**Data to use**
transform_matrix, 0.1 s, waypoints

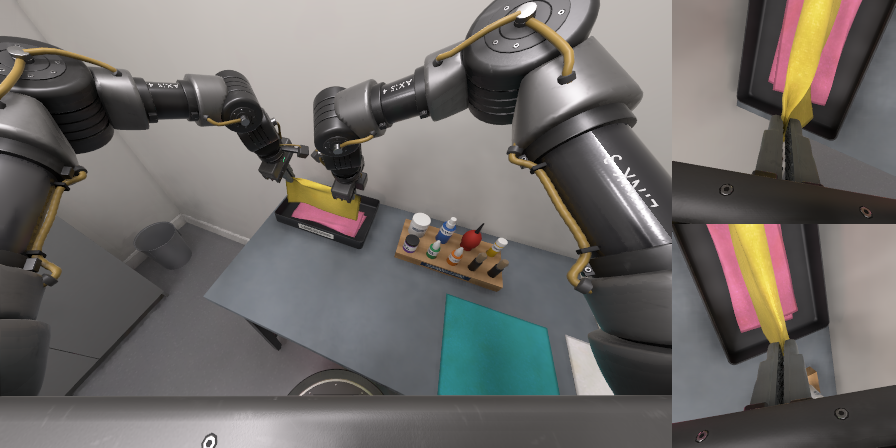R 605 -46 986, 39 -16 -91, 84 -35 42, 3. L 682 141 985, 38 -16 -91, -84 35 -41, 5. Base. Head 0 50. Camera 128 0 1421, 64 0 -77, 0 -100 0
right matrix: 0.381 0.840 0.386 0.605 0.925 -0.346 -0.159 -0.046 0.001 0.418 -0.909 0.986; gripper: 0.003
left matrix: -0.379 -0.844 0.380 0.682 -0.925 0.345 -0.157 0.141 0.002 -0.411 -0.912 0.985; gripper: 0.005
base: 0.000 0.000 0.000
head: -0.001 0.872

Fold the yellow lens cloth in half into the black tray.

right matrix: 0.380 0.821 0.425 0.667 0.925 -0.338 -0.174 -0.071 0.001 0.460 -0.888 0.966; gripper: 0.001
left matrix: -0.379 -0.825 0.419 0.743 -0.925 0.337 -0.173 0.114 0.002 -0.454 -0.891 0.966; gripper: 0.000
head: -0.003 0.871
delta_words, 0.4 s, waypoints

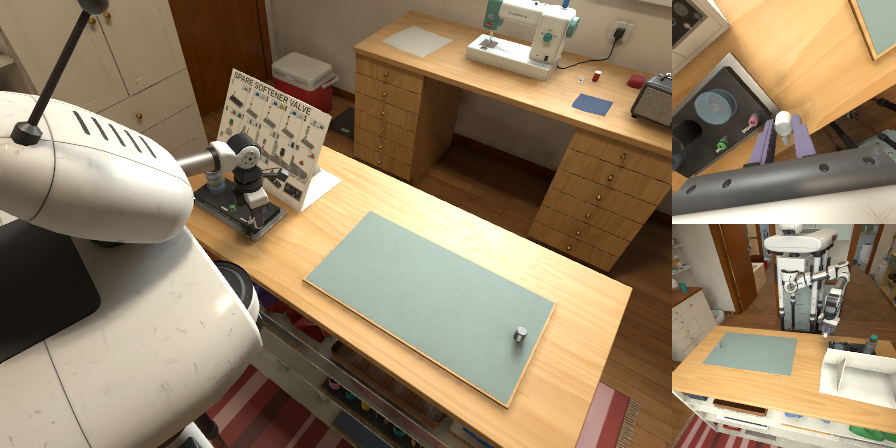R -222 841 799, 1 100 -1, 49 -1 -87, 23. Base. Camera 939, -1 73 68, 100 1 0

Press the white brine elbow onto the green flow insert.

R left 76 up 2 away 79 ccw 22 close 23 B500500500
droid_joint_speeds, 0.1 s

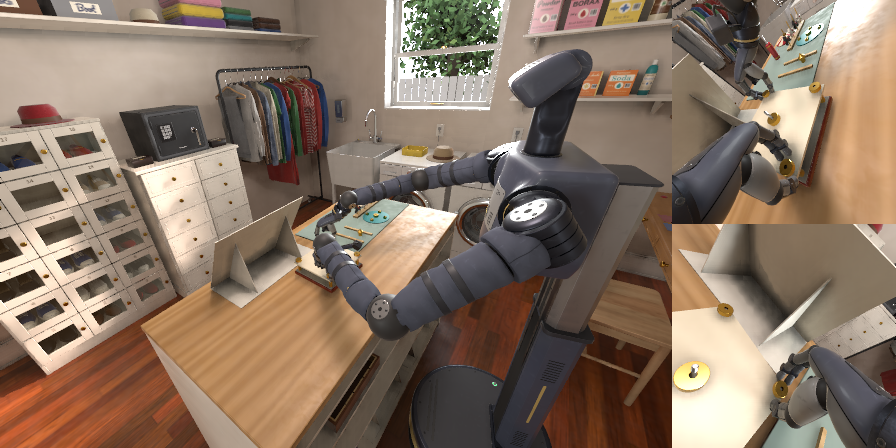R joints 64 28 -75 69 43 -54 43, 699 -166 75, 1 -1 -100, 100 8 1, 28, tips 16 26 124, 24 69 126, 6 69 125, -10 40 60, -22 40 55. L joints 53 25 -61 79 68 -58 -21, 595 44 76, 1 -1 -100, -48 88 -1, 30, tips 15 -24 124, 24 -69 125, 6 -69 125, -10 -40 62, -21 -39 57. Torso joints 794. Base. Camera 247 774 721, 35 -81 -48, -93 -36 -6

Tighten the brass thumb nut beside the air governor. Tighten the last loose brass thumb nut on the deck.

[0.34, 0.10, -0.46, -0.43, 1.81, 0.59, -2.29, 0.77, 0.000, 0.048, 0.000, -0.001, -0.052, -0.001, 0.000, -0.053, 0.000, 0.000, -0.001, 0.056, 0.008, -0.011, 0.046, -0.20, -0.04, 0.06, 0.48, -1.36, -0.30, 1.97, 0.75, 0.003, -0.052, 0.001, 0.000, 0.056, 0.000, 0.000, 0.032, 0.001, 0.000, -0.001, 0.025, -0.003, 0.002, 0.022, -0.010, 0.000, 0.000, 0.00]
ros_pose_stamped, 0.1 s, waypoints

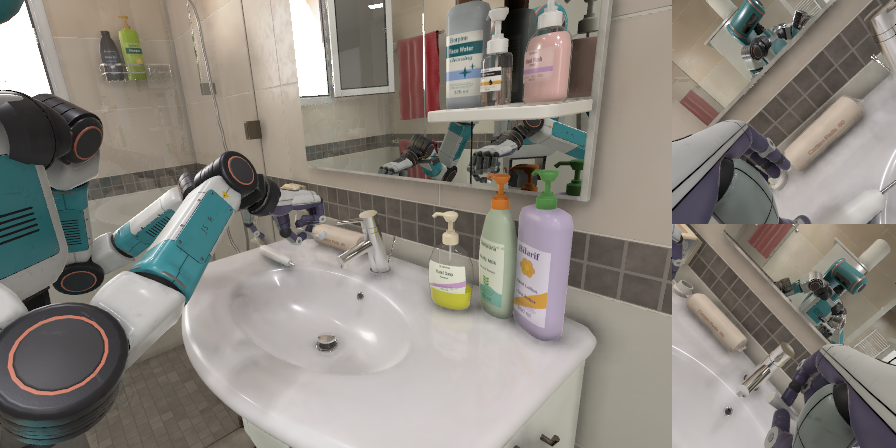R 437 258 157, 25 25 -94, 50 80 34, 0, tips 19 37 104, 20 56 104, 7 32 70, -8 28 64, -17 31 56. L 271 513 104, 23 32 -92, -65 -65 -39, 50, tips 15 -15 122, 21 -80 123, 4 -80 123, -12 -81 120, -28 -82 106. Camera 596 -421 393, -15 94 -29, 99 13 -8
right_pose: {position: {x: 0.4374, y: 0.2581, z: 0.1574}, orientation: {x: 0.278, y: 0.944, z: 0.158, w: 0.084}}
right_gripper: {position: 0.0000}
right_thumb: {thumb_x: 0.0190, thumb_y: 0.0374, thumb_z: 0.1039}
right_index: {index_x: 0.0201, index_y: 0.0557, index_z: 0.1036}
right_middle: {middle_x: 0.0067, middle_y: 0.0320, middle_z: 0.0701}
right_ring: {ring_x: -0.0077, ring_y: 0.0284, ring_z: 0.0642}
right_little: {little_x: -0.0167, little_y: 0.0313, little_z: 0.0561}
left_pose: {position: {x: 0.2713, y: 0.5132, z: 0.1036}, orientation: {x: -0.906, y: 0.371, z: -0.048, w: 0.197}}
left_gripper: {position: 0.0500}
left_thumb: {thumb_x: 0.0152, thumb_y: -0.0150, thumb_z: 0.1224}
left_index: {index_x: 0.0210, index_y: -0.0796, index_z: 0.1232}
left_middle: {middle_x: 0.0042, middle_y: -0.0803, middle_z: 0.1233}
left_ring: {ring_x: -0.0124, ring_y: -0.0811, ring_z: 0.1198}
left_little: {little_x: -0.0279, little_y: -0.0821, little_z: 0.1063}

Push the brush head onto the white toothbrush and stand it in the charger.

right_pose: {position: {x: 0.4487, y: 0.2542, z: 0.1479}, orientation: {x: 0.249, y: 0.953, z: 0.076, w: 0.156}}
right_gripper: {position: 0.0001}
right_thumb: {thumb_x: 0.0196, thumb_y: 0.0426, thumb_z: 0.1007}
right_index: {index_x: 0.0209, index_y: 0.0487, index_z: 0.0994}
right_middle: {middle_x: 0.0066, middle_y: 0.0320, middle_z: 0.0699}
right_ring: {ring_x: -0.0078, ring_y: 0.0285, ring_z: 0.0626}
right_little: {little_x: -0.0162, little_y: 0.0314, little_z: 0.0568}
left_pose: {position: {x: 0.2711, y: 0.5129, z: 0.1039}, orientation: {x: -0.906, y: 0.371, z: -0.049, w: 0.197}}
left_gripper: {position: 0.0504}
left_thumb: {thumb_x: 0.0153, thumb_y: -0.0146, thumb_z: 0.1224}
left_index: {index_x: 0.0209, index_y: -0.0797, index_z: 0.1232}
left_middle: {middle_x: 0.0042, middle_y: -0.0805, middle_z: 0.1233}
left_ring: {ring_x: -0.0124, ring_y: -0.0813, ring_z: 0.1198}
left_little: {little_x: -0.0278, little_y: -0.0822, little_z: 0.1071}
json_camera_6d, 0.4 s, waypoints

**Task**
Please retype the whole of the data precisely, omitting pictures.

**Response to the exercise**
transform_matrix, 0.1 s, waypoints

R 605 -46 986, 39 -16 -91, 84 -35 42, 3. L 682 141 985, 38 -16 -91, -84 35 -41, 5. Base. Head 0 50. Camera 128 0 1421, 64 0 -77, 0 -100 0
right matrix: 0.381 0.840 0.386 0.605 0.925 -0.346 -0.159 -0.046 0.001 0.418 -0.909 0.986; gripper: 0.003
left matrix: -0.379 -0.844 0.380 0.682 -0.925 0.345 -0.157 0.141 0.002 -0.411 -0.912 0.985; gripper: 0.005
base: 0.000 0.000 0.000
head: -0.001 0.872

Fold the yellow lens cloth in half into the black tray.

right matrix: 0.380 0.821 0.425 0.667 0.925 -0.338 -0.174 -0.071 0.001 0.460 -0.888 0.966; gripper: 0.001
left matrix: -0.379 -0.825 0.419 0.743 -0.925 0.337 -0.173 0.114 0.002 -0.454 -0.891 0.966; gripper: 0.000
head: -0.003 0.871
delta_words, 0.4 s, waypoints

R -222 841 799, 1 100 -1, 49 -1 -87, 23. Base. Camera 939, -1 73 68, 100 1 0

Press the white brine elbow onto the green flow insert.

R left 76 up 2 away 79 ccw 22 close 23 B500500500
droid_joint_speeds, 0.1 s

R joints 64 28 -75 69 43 -54 43, 699 -166 75, 1 -1 -100, 100 8 1, 28, tips 16 26 124, 24 69 126, 6 69 125, -10 40 60, -22 40 55. L joints 53 25 -61 79 68 -58 -21, 595 44 76, 1 -1 -100, -48 88 -1, 30, tips 15 -24 124, 24 -69 125, 6 -69 125, -10 -40 62, -21 -39 57. Torso joints 794. Base. Camera 247 774 721, 35 -81 -48, -93 -36 -6

Tighten the brass thumb nut beside the air governor. Tighten the last loose brass thumb nut on the deck.

[0.34, 0.10, -0.46, -0.43, 1.81, 0.59, -2.29, 0.77, 0.000, 0.048, 0.000, -0.001, -0.052, -0.001, 0.000, -0.053, 0.000, 0.000, -0.001, 0.056, 0.008, -0.011, 0.046, -0.20, -0.04, 0.06, 0.48, -1.36, -0.30, 1.97, 0.75, 0.003, -0.052, 0.001, 0.000, 0.056, 0.000, 0.000, 0.032, 0.001, 0.000, -0.001, 0.025, -0.003, 0.002, 0.022, -0.010, 0.000, 0.000, 0.00]
ros_pose_stamped, 0.1 s, waypoints

R 437 258 157, 25 25 -94, 50 80 34, 0, tips 19 37 104, 20 56 104, 7 32 70, -8 28 64, -17 31 56. L 271 513 104, 23 32 -92, -65 -65 -39, 50, tips 15 -15 122, 21 -80 123, 4 -80 123, -12 -81 120, -28 -82 106. Camera 596 -421 393, -15 94 -29, 99 13 -8
right_pose: {position: {x: 0.4374, y: 0.2581, z: 0.1574}, orientation: {x: 0.278, y: 0.944, z: 0.158, w: 0.084}}
right_gripper: {position: 0.0000}
right_thumb: {thumb_x: 0.0190, thumb_y: 0.0374, thumb_z: 0.1039}
right_index: {index_x: 0.0201, index_y: 0.0557, index_z: 0.1036}
right_middle: {middle_x: 0.0067, middle_y: 0.0320, middle_z: 0.0701}
right_ring: {ring_x: -0.0077, ring_y: 0.0284, ring_z: 0.0642}
right_little: {little_x: -0.0167, little_y: 0.0313, little_z: 0.0561}
left_pose: {position: {x: 0.2713, y: 0.5132, z: 0.1036}, orientation: {x: -0.906, y: 0.371, z: -0.048, w: 0.197}}
left_gripper: {position: 0.0500}
left_thumb: {thumb_x: 0.0152, thumb_y: -0.0150, thumb_z: 0.1224}
left_index: {index_x: 0.0210, index_y: -0.0796, index_z: 0.1232}
left_middle: {middle_x: 0.0042, middle_y: -0.0803, middle_z: 0.1233}
left_ring: {ring_x: -0.0124, ring_y: -0.0811, ring_z: 0.1198}
left_little: {little_x: -0.0279, little_y: -0.0821, little_z: 0.1063}

Push the brush head onto the white toothbrush and stand it in the charger.

right_pose: {position: {x: 0.4487, y: 0.2542, z: 0.1479}, orientation: {x: 0.249, y: 0.953, z: 0.076, w: 0.156}}
right_gripper: {position: 0.0001}
right_thumb: {thumb_x: 0.0196, thumb_y: 0.0426, thumb_z: 0.1007}
right_index: {index_x: 0.0209, index_y: 0.0487, index_z: 0.0994}
right_middle: {middle_x: 0.0066, middle_y: 0.0320, middle_z: 0.0699}
right_ring: {ring_x: -0.0078, ring_y: 0.0285, ring_z: 0.0626}
right_little: {little_x: -0.0162, little_y: 0.0314, little_z: 0.0568}
left_pose: {position: {x: 0.2711, y: 0.5129, z: 0.1039}, orientation: {x: -0.906, y: 0.371, z: -0.049, w: 0.197}}
left_gripper: {position: 0.0504}
left_thumb: {thumb_x: 0.0153, thumb_y: -0.0146, thumb_z: 0.1224}
left_index: {index_x: 0.0209, index_y: -0.0797, index_z: 0.1232}
left_middle: {middle_x: 0.0042, middle_y: -0.0805, middle_z: 0.1233}
left_ring: {ring_x: -0.0124, ring_y: -0.0813, ring_z: 0.1198}
left_little: {little_x: -0.0278, little_y: -0.0822, little_z: 0.1071}
json_camera_6d, 0.4 s, waypoints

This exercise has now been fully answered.